L’espionnage du Web en Libye aurait été rendu possible grâce à l’installation d’une solution de surveillance vendue par Amesys, filiale de Bull, avec l’aval du gouvernement. Un document publié par Mediapart semble notamment le prouver. Amesys se mure dans son silence, en restant injoignable par téléphone, mail et sur le Web. Les employés et ex-employés sont également mis sous pression.
Fin août, le Wall Street Journal lâchait une bombe médiatique, indiquant que l’entreprise Amesys, filiale du français Bull, avait vendu et installé un système de surveillance du Web au colonel Kadhafi en Libye. Le système de DPI (Deep Packet Inspection) permettait une surveillance de tous les échanges, mails, webmails, IM, réseau IP, P2P, etc.
Mais pour valider une telle vente, Bull et Amesys ont dû passer par le gouvernement pour obtenir son aval. « En France, avant de faire une offre, il faut obtenir des autorisations d’une commission interministérielle, ce qui dure souvent 2 à 3 mois. Les concurrents étrangers nous prennent de vitesse en faisant d’abord l’offre, puis en demandant l’autorisation », expliquait en 2009 Philippe Vanier, passé par la présidence de Crescendo Industries et de sa filiale d'alors Amesys. Cette dernière, acquise en janvier 2010 par Bull (Crescendo Industries devenant à cette occasion le plus gros actionnaire de Bull avec 20% des parts), aurait donc commercialisé son système en Libye par l’intermédiaire du fameux Ziad Takieddine. Dans son article, Mediapart indique qu’ « Amesys a fait figurer dans son offre technique aux Libyens des traces de tests d'interceptions de mails au sein d'un laboratoire de l'université Pierre et Marie Curie (Paris X), le Lip6-CNRS », où l’on peut voir des échanges personnels entre professeurs, ainsi que leurs recherches sur le Web et des conversations MSN.
Amesys sur la défensive
L’affaire est donc grave et Amesys est actuellement sur la défensive : injoignable par mail et téléphone, sans compter que le site est « en rénovation », avant une réouverture le 14 octobre prochain. Mediapart ne s’arrête pas là et publie le fameux document, preuve de la culpabilité d’Amesys dans cette histoire. L’entreprise organise sa défense : le site d’informations publie également un extrait de lettre recommandée envoyée par Amesys à tous ses salariés. Dans celle-ci, la filiale de Bull les prévient qu'elle enquête pour « identifier les collaborateurs ou anciens collaborateurs » responsables de la fuite. Elle menace des actions en justice pour ceux qui oseraient parler à la presse.

Reste donc à savoir si l’État français a bel et bien avalisé ces contrats. Le site Frenchleaks publiait quant à lui la preuve des commissions versées à Ziad Takkiedine, et plus exactement 2,4 millions d’euros pour Como Holding et 2,07 millions d’euros pour Tristar.
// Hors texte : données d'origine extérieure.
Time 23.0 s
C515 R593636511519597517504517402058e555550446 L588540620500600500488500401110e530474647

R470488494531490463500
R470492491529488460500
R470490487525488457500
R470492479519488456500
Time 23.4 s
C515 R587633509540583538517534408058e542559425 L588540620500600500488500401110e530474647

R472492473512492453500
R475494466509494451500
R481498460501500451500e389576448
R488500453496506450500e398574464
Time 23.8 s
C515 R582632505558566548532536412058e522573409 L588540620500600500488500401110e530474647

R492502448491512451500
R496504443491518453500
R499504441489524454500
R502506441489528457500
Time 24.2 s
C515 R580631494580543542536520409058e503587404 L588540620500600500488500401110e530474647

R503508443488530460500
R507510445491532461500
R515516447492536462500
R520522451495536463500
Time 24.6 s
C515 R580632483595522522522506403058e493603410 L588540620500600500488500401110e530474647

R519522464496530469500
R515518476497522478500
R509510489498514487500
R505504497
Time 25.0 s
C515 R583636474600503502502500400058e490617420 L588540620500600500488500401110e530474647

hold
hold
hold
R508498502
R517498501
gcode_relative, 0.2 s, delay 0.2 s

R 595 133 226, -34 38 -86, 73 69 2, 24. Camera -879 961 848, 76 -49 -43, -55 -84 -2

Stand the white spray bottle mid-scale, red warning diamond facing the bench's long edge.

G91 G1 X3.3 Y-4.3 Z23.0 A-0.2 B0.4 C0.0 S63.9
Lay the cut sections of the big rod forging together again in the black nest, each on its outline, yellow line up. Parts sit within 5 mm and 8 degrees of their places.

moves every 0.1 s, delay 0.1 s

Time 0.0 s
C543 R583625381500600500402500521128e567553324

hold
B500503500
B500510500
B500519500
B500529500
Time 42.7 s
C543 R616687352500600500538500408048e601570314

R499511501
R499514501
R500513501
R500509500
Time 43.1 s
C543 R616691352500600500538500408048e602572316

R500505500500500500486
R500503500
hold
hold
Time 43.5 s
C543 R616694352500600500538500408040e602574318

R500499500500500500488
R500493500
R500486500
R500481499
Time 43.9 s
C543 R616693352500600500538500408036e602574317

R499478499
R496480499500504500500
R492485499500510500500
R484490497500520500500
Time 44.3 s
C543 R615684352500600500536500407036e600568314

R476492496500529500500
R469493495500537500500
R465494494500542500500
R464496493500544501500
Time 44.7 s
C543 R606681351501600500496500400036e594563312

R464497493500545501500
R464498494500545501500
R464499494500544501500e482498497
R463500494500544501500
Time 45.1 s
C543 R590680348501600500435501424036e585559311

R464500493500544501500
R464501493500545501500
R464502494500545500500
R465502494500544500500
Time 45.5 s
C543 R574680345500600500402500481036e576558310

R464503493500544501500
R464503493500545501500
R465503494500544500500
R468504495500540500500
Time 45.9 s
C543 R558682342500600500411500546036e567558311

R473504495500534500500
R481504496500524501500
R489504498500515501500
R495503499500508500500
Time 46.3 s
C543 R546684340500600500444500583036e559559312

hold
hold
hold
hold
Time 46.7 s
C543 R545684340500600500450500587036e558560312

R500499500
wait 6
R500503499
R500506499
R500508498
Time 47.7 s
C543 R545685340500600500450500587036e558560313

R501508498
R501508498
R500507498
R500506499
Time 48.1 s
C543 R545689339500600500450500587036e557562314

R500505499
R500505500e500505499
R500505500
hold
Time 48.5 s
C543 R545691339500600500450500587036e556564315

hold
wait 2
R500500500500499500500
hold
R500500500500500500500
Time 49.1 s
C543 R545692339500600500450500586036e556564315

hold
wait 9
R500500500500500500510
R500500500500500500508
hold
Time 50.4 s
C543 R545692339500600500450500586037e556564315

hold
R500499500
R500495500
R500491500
Soit environ 4,5 millions de commissions, ce qui est strictement interdit par la loi française depuis 2000.
Le site OWNI rapportait quant à lui en août dernier que « le Fonds stratégique d’investissement (FSI) a pris 5% de participation dans Amesys, preuve que l’État français croit au potentiel économique d’une telle entreprise. Et quelques mois plus tôt, Qosmos, autre leader du secteur (900% de croissance en trois ans), était mis en avant dans le rapport McKinsey sur l’économie numérique, abondamment cité par Nicolas Sarkozy et ses ministres ».
Il semble donc difficile pour le gouvernement de ne pas avouer que la transaction a été validée dans les plus hautes sphères de l’État.